In prediction, where the goal is often to provide a best estimate of the future value *x*, the action space and the state space are the same. Relatively simple loss functions *L*(*a*,*x*) can then be used, for instance, a 0/1 loss where ℓ=0 only if the prediction comes true. In that case, it can be shown (using the Bayes rule defined in §3) that the optimal action is to predict *x* with the highest *p*(*x* | *y*). In a warning problem, the loss function cannot be so trivial and will likely be different for different stakeholders, for instance, the forecaster and end-user (e.g. a householder). Importantly however, the action set in the warning problem can be a lot more useful to stakeholders than the state space, since in practice, the action space will be considerably smaller—for instance, a finite set of warning levels compared to an infinite set of severe wind gust values. A good warning system can therefore be seen as the means by which forecasters and end-users communicate and share information—something that is particularly difficult due to the inherent uncertainty in the forecast (see, for instance [8] for challenges in communicating weather forecast uncertainty.)
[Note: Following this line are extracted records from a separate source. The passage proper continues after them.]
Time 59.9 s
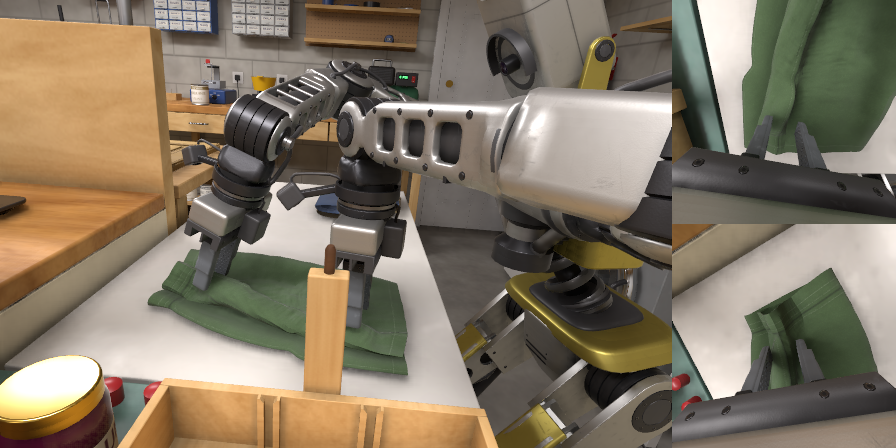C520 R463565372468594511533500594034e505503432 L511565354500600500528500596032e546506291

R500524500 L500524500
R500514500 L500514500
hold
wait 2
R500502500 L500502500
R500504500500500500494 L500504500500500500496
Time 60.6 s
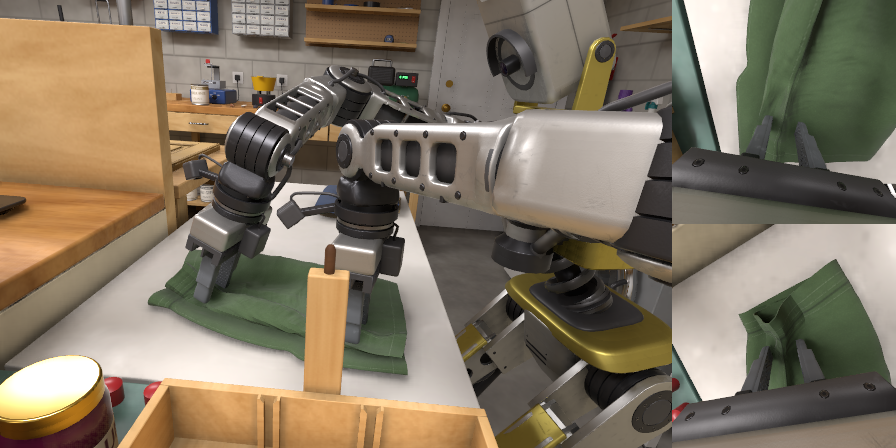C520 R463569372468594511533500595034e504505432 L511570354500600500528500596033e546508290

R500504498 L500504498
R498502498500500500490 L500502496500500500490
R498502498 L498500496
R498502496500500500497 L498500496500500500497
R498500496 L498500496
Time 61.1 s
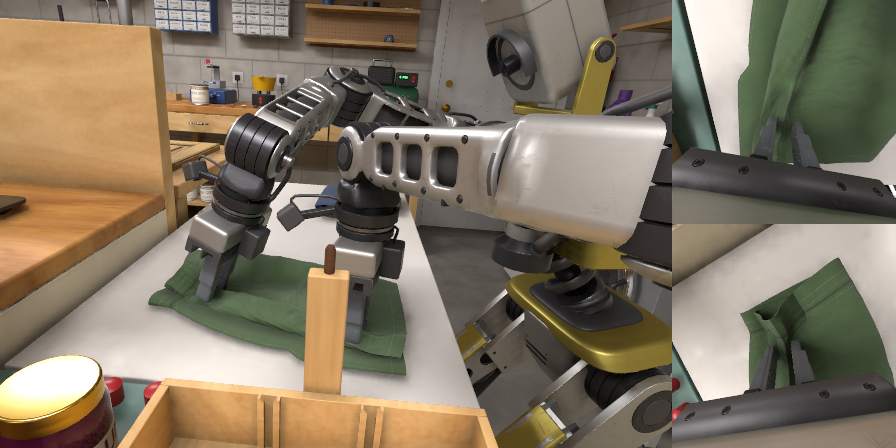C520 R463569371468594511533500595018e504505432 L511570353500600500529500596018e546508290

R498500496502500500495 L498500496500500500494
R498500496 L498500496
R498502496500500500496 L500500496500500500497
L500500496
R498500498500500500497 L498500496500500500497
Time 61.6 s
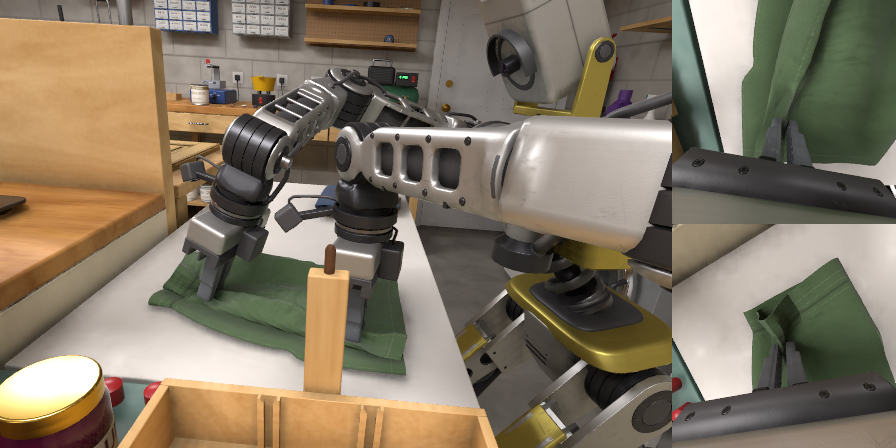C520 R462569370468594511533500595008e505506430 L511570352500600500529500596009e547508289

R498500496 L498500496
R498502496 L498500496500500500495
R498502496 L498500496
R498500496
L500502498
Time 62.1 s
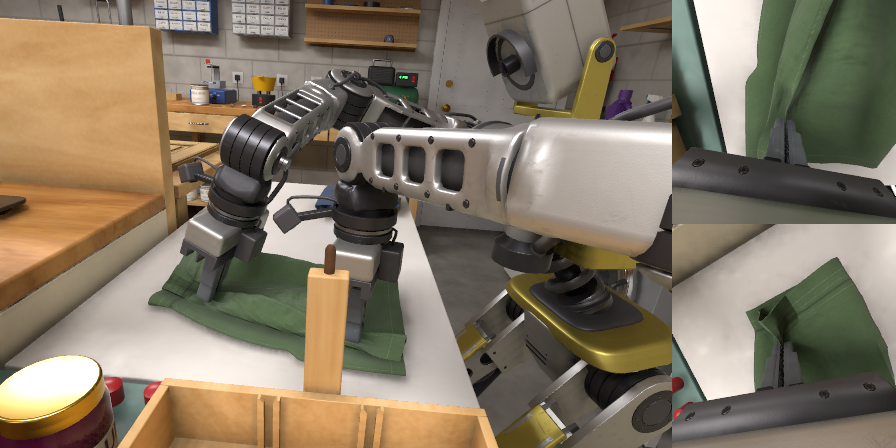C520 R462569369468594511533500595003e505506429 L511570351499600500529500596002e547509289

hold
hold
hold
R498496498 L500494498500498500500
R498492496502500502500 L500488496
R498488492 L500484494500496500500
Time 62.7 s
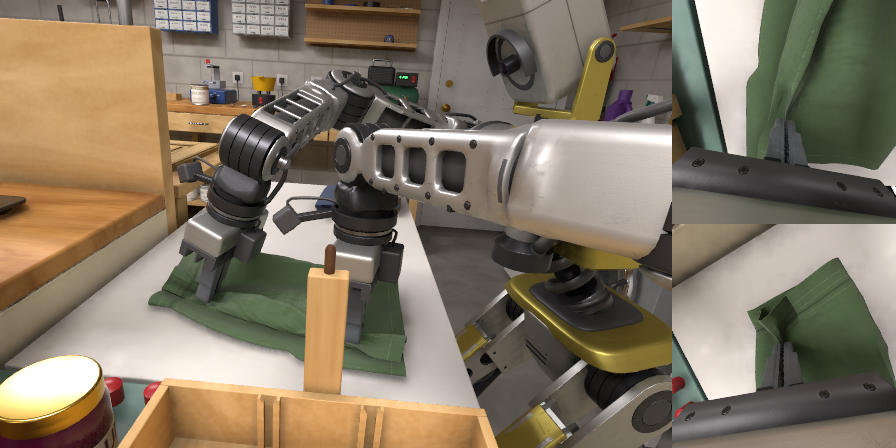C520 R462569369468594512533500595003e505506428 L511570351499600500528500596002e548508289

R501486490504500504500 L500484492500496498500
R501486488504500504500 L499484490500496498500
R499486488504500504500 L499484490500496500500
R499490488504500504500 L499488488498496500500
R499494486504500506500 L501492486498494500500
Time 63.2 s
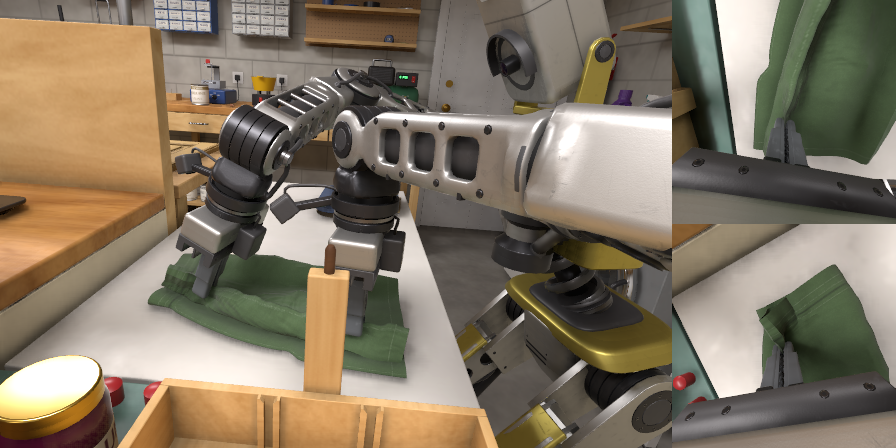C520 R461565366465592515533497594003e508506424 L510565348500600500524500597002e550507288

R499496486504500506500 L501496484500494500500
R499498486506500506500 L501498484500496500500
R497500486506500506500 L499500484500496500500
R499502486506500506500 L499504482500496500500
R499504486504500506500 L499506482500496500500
Much of the scientific literature in natural hazards addresses the prediction problem, with a plethora of rigorous techniques and models, while the warning problem has received little attention and even less so with respect to decision theory. Sorensen [5] and Bhattacharya *et al.* [9] highlighted this in recent reviews of natural hazard and geohazard EWSs, and indicate the need for systems that integrate hazard evaluation and warning dissemination. In a paper discussing uncertainty in weather and climate information, Hirschberg *et al.* [10] also highlight the need for warning systems that are capable of using probabilistic forecasts. In the rest of this section, we present a review of some operational EWSs for natural hazards that address the warning problem, along with articles that have used decision theoretic approaches for both warning and prediction.
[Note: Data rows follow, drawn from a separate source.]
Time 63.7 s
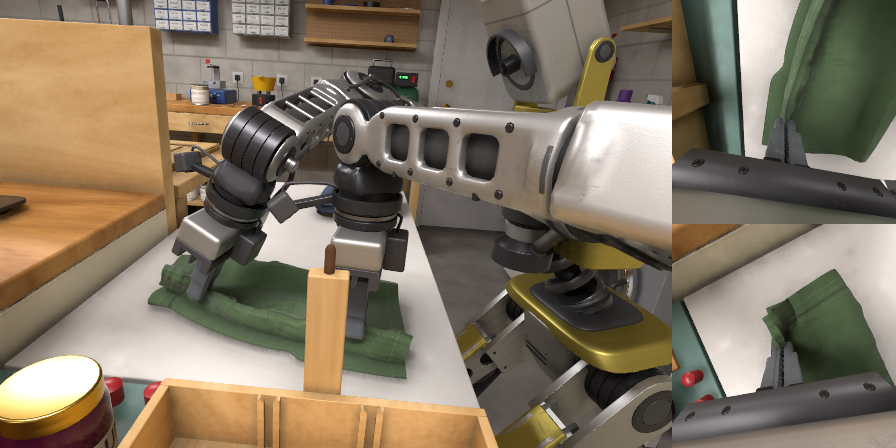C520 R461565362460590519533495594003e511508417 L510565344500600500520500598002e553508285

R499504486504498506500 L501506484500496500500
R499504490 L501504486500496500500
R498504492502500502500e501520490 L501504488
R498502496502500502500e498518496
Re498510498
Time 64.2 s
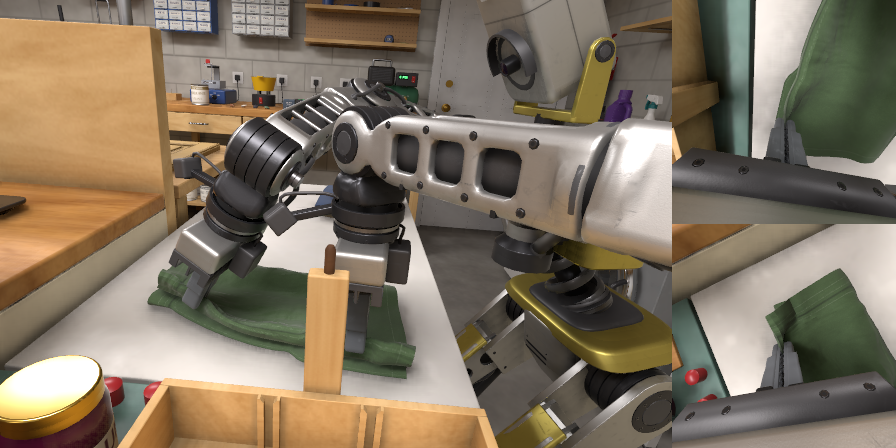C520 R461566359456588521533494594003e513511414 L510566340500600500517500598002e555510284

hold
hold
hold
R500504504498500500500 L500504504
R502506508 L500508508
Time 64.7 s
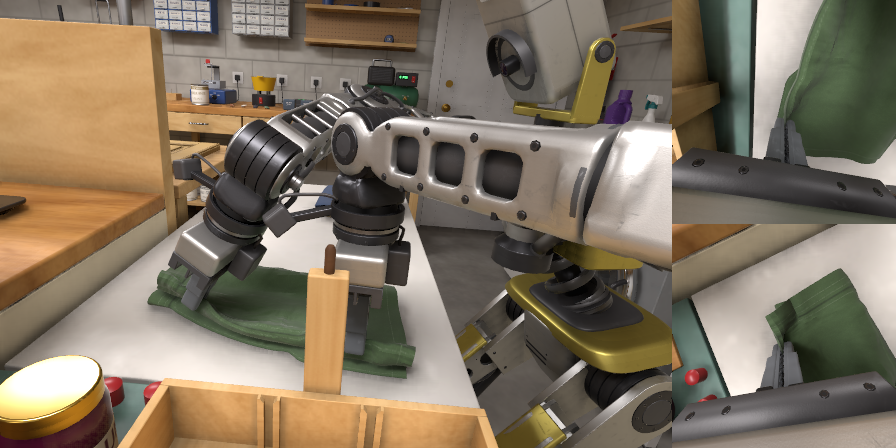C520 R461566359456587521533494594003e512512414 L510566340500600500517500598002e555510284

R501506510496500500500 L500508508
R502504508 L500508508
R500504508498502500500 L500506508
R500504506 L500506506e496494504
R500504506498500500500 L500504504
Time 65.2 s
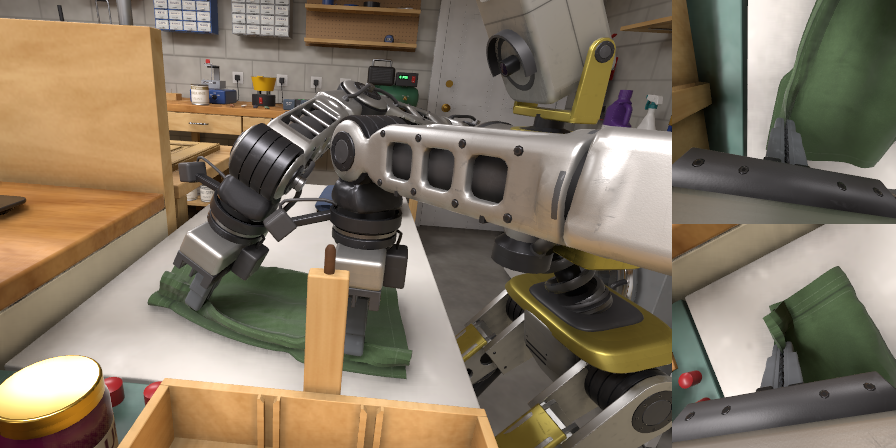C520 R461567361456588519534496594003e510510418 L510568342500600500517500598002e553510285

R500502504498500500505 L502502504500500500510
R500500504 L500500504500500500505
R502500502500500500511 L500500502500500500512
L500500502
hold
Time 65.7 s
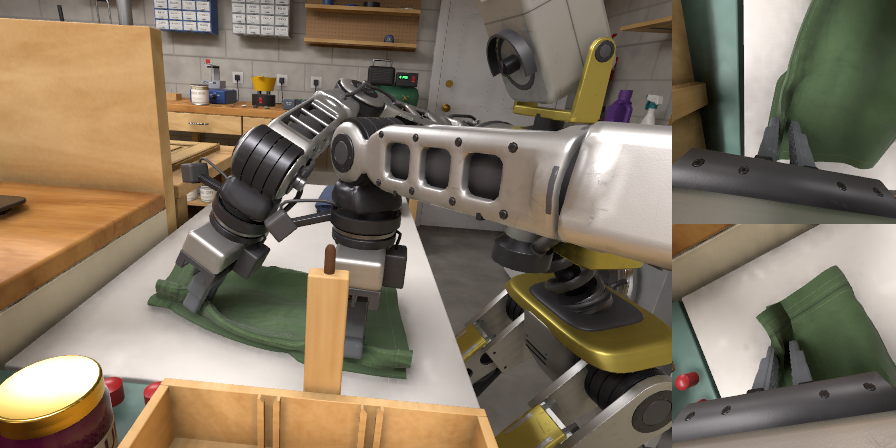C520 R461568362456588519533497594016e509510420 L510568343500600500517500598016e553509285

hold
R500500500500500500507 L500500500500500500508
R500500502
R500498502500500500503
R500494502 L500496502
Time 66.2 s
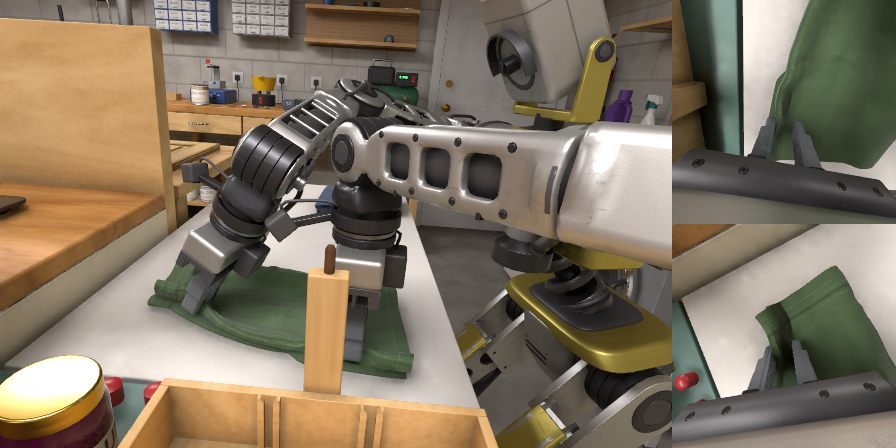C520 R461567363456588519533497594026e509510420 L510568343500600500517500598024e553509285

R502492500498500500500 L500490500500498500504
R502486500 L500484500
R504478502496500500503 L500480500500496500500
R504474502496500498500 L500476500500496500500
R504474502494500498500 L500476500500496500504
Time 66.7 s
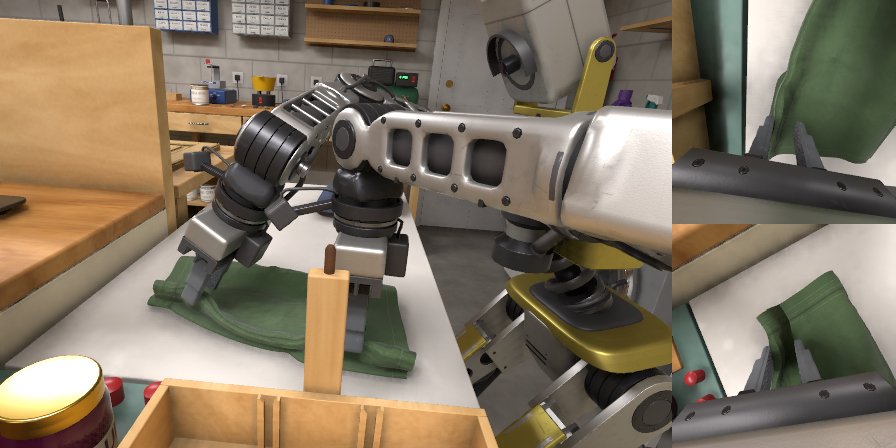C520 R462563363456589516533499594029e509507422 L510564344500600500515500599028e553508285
### (a) Review of decision theoretic approaches to natural hazard warning and prediction

There are numerous natural hazard EWSs in operation across the globe, e.g. for severe weather (such as the UK Met Office NSWWS, [2]), water-related hazards [11], hurricanes [12], Pacific tsunamis [13], volcanoes [14] and other geohazards [9]. A joint European effort for early warning of severe weather is made by National Meteorological offices through the website Meteoalarm [15]. All of these systems can be termed heuristic by our definition, and so (i) it is difficult to assess their utility for different users and (ii) it is unclear whether the rule for issuing warnings is optimal with respect to any loss function.

EWSs generally issue various levels of warning when the predicted probability of occurrence or the predicted magnitude of the hazard exceeds a certain threshold (see [16] where an earthquake alarm is triggered if the probability of intense ground motion is high enough). The thresholds are often chosen empirically, e.g. based on localized past damages to infrastructure. However, Martina *et al.* [17] used Bayesian decision theory to optimally estimate rainfall thresholds for issuing flood warnings on particular river sections.
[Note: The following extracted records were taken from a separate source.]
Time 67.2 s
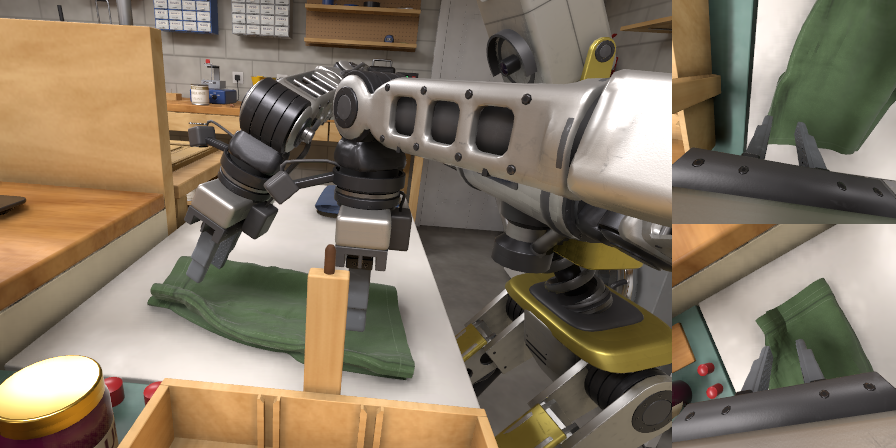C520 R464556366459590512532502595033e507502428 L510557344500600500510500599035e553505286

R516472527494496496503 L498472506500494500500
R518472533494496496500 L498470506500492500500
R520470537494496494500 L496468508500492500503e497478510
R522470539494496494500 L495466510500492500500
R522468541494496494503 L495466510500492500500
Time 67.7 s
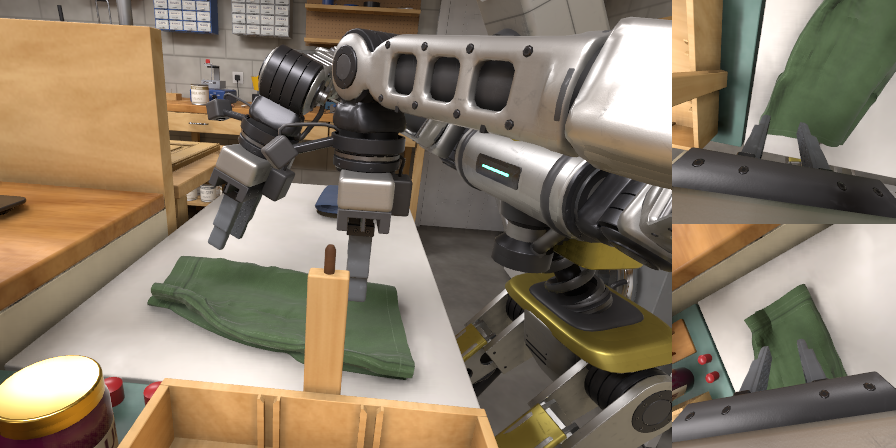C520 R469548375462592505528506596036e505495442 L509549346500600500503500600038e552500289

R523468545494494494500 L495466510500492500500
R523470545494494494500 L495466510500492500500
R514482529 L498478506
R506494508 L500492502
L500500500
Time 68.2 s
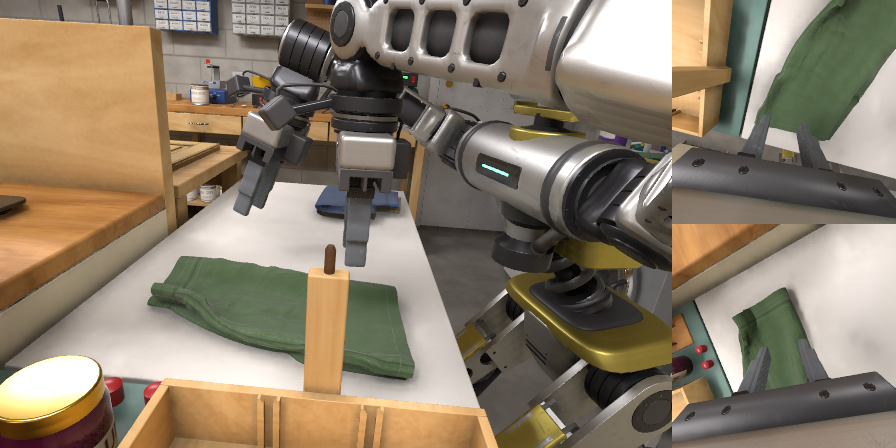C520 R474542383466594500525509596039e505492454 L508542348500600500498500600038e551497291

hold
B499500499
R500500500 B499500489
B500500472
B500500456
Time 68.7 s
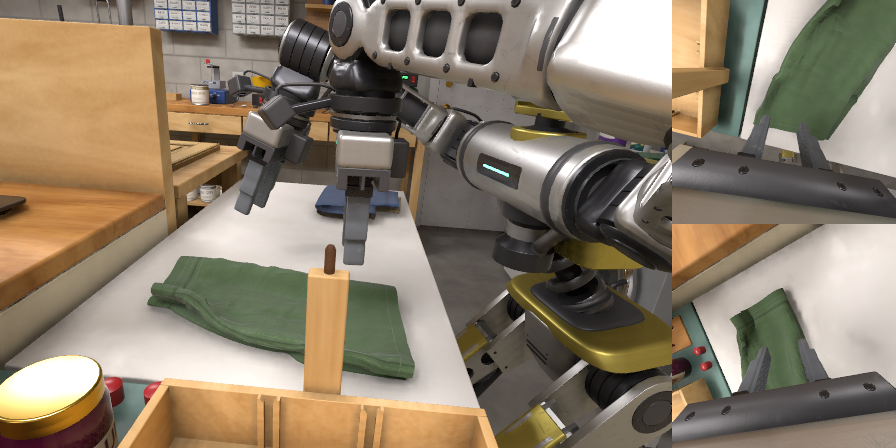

Simple loss functions have been used to assess the value of weather forecasts (e.g. [18–20]). User actions and associated losses conditional on weather forecasts were considered, and the expected losses are used to evaluate the forecasts—as opposed to evaluating them solely on forecast skill. This can be considered a first step towards using decision theory for issuing warnings, as actions have losses attached to them. The second (missing) step is the strategy for taking optimal action, discussed in the subsequent section.

In Medina-Cetina & Nadim [21], a Bayesian network is used to integrate empirical, theoretical and subjective information into a probabilistic joint measure for the hazard. Although not designed as a tool for optimally issuing warnings, the method considers the event of issuing a warning given the available information as a stochastic node in the Bayesian network. This implies that the potential for a decision theoretic approach is there, if one were to extend the Bayesian network to an influence diagram by incorporating decision and utility nodes for the warnings [22].

Reynolds *et al.* [23] describes a decision support tool that uses probabilistic forecasts of cloud layer to minimize flight delays at the San Francisco airport. Different response scenarios were considered and the concept of a loss function was introduced, in order to select the scenario that minimizes expected loss.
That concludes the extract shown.